Weihnachtszeit Ostfriesin erinnert sich zwischen Gokart und Keksen
In unserer Serie „Früher war mehr Lametta“ erinnert sich Melina Gatzka-Gröttrup an Apfel-Zimt-Duft, Gokart-Fahrten und besondere Weihnachtsrituale – und erzählt, wie sie heute feiert.
Landkreis Leer - Der Duft nach Apfel und Zimt: „Das ist einfach Weihnachten pur“, sagt Melina Gatzka-Gröttrup. Weihnachten bedeutet für sie ein idyllisches, gemütliches Fest mit dem Gefühl, dass einfach alles da ist, was man braucht. „Meine Eltern haben sich jedes Jahr so viel Mühe gegeben“, erinnert sie sich mit einem Lächeln. Die Adventszeit war für sie schon als Kind eine ganz besondere Zeit. In unserer Serie „Früher war mehr Lametta“ öffnen bekannte Personen aus dem Kreis Leer ihr persönliches Weihnachtsalbum – und erzählen von Momenten, die sie bis heute begleiten.
Heute leitet Melina Gatzka-Gröttrup das Café Kuchenliebe in Bingum, das sie seit 2019 führt. Hier verziert sie nicht nur Kuchen und Torten, sondern gibt auch regelmäßig Workshops, in denen sie ihre Leidenschaft fürs Backen weitergibt. Ihre Kreativität und ihre Liebe zum Detail teilt die 36-Jährige mit einer großen Community auf Instagram und Tiktok.
Geburtstagsfrühstück und Bescherung
Der Heiligabend begann bei der Familie von Gatzka-Gröttrup schon am Morgen festlich – und zwar mit einem Geburtstagsfrühstück bei der Tante. Sie hatte an Heiligabend Geburtstag, und die ganze Familie kam dort zum Frühstück zusammen. Nach dem Frühstück ging es zurück nach Hause. Dort wartete schon der festlich geschmückte Weihnachtsbaum. „Meine Mutter wollte immer möglichst lange etwas davon haben“, erinnert sich Melina Gatzka-Gröttrup. Deswegen wurde der Weihnachtsbaum in ihrer Familie immer recht früh aufgestellt. Geschmückt wurde er mit goldfarbenen Kugeln und kleinen Holzsternchen.
Plätzchen gehörten in der Weihnachtszeit einfach dazu. „Wir haben jedes Jahr zusammen Kekse gebacken, das war ein Muss“, sagt Gatzka-Gröttrup. Die Kinder durften meistens ein kleines Dessert zubereiten – etwas Schnelles, das Spaß machte. Der Geruch von Apfel und Zimt, der dabei durch das Haus zog, ist für Melina bis heute untrennbar mit Weihnachten verbunden.
Den ganzen Abend Gokart gefahren
Am Heiligabend gab es dann das festliche Weihnachtsessen. Und danach kam endlich die Bescherung.

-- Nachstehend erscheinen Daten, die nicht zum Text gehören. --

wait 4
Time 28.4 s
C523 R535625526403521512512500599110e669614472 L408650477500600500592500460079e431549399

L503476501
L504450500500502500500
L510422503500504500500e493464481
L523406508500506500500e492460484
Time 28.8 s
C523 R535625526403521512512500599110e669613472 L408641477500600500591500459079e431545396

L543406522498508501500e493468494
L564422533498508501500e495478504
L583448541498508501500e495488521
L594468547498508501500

Doch bevor die Geschenke ausgepackt werden durften, mussten die Kinder noch Gedichte aufsagen. „Aber ich glaube, mein Vater wollte uns damit eher ein bisschen ärgern.“ Das gehörte einfach dazu und sorgte jedes Jahr für ein bisschen Aufregung und viele Lacher.
Ein Geschenk, das Melina Gatzka-Gröttrup nie vergessen wird, war ein Gokart. „Damit bin ich den ganzen Abend hin- und hergefahren. Das war schon richtig cool!“, sagt sie und lacht. Doch Weihnachten war nicht nur der Heiligabend. Am ersten Weihnachtstag ging es gleich weiter mit der Familie. Ein weiteres Highlight der Weihnachtszeit war für Melina der Besuch des Krippenspiels auf dem Vosseberg. Mit ihrem Vater ist sie immer dorthin gegangen. Es gab lebendige Tiere, was für die Kinder jedes Mal ein besonderes Erlebnis war.
Weihnachten mit Familie genießen
Heute, mit eigenem Kind, genießt Melina Gatzka-Gröttrup die Weihnachtszeit auf eine neue Art. Ihr Sohn hat das Keksebacken auch sehr genossen. Gerade nach der geschäftigen Adventszeit gönnt sich Melina ganz bewusst eine kleine Weihnachtspause – um Zeit mit ihrer Familie zu verbringen. Denn das ist für sie der wahre Zauber dieser Tage: gemeinsam zur Ruhe kommen, alte Rituale weitergeben und neue Erinnerungen schaffen.